The AI Workforce Reckoning: Who’s Deploying It, Who’s Losing Jobs
What It Means for India’s 5.8 Million Tech Workers
From India’s IT corridors to Silicon Valley, AI has moved from boardroom experiment to blunt operational tool. In 2026, the layoffs are filed, the sectors are named, and the numbers are in.
Telugu Times Technology Desk | Source: Stanford HAI 2026 AI Index
Across every major sector in the United States and India, AI is no longer a future threat — it is a present restructuring force. Worker access to AI tools rose 50% in 2025 alone, and the number of companies with large-scale AI in production is set to double within six months. The shift is no longer gradual.
Where the adoption is happening — and how fast

The jobs picture: USA
The structural pressure on American tech workers is no longer theoretical. Roughly 43 million U.S. jobs face significant AI exposure within a one-year horizon. In software specifically, a near-20% drop in employment among developers aged 22 to 25 is the clearest sign yet that AI is compressing entry-level demand before it reshapes senior roles.
The jobs picture: India
For India, the stakes are more concentrated. Unlike previous automation waves, AI targets precisely the non-routine, white-collar service work India built its tech economy on — BPO, software testing, back-office processing — sectors that anchor the country’s middle class and account for 7.5% of GDP.
The rupture is already showing in hiring. India’s IT majors once absorbed 600,000 engineering graduates a year. Analysts warn that 20 to 25% of new graduates may remain unemployed, with ripple effects spreading across India’s services-dependent urban economy. At the firm level, TCS has cut over 12,000 positions at middle and senior levels, and in the first quarter of 2026 alone, Indian IT and BPO companies may have filed more U.S. WARN layoff notices than in all of 2025.

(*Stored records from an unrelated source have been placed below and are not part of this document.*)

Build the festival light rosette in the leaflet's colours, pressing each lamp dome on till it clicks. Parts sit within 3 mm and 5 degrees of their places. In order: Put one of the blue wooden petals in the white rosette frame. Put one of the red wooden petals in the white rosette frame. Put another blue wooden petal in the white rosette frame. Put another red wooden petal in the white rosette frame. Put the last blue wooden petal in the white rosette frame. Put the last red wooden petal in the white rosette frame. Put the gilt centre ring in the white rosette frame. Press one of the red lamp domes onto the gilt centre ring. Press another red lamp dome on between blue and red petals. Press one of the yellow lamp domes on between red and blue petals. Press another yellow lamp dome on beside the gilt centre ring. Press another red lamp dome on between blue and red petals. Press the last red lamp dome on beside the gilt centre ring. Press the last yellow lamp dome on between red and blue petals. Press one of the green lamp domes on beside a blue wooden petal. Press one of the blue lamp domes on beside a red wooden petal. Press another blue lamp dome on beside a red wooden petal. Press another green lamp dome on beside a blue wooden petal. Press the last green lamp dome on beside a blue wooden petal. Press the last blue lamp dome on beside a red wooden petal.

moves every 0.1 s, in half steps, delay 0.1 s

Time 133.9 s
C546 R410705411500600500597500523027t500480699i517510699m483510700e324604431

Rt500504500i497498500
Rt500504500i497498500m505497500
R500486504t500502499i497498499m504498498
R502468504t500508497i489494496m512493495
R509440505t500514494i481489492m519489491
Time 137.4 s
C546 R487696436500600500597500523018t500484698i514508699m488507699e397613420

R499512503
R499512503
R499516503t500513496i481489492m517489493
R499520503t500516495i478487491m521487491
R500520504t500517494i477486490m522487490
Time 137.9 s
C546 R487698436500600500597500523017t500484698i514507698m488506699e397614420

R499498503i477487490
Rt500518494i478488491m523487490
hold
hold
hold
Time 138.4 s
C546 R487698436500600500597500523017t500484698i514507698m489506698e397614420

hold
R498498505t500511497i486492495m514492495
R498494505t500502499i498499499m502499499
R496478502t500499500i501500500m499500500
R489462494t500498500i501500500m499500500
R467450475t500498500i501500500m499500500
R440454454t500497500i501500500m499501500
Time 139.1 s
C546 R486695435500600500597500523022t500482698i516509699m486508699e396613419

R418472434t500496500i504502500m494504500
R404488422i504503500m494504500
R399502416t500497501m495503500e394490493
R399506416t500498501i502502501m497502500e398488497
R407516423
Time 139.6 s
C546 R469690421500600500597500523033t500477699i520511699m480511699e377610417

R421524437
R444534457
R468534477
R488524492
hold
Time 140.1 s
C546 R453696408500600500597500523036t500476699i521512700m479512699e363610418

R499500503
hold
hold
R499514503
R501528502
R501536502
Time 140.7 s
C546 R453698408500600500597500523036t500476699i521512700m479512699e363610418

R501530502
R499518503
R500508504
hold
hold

“We’ve been asking our teams how we can deliver twice the revenue with half the people.”
— C. Vijayakumar, CEO, HCL Technologies

The escape route — if there is one
The picture is not uniformly bleak. Infosys is embedding AI into its core banking and insurance platforms, opening new roles in AI engineering and data science. India’s Economic Survey 2025–26 notes that early evidence from advanced economies has “begun to temper some of the more extreme predictions.” The caveat is sharp: Nasscom says whether the industry is a net employer or net loser “depends on the actions we take.” With fewer than 20% of IT workers currently trained in AI and one million professionals needed by year-end, the skills gap is the defining challenge of this moment.
For the Telugu-speaking workforce — concentrated in India’s tech hubs and spread across American firms from Seattle to San Jose — the message is clear: retraining is no longer optional, it is mandatory.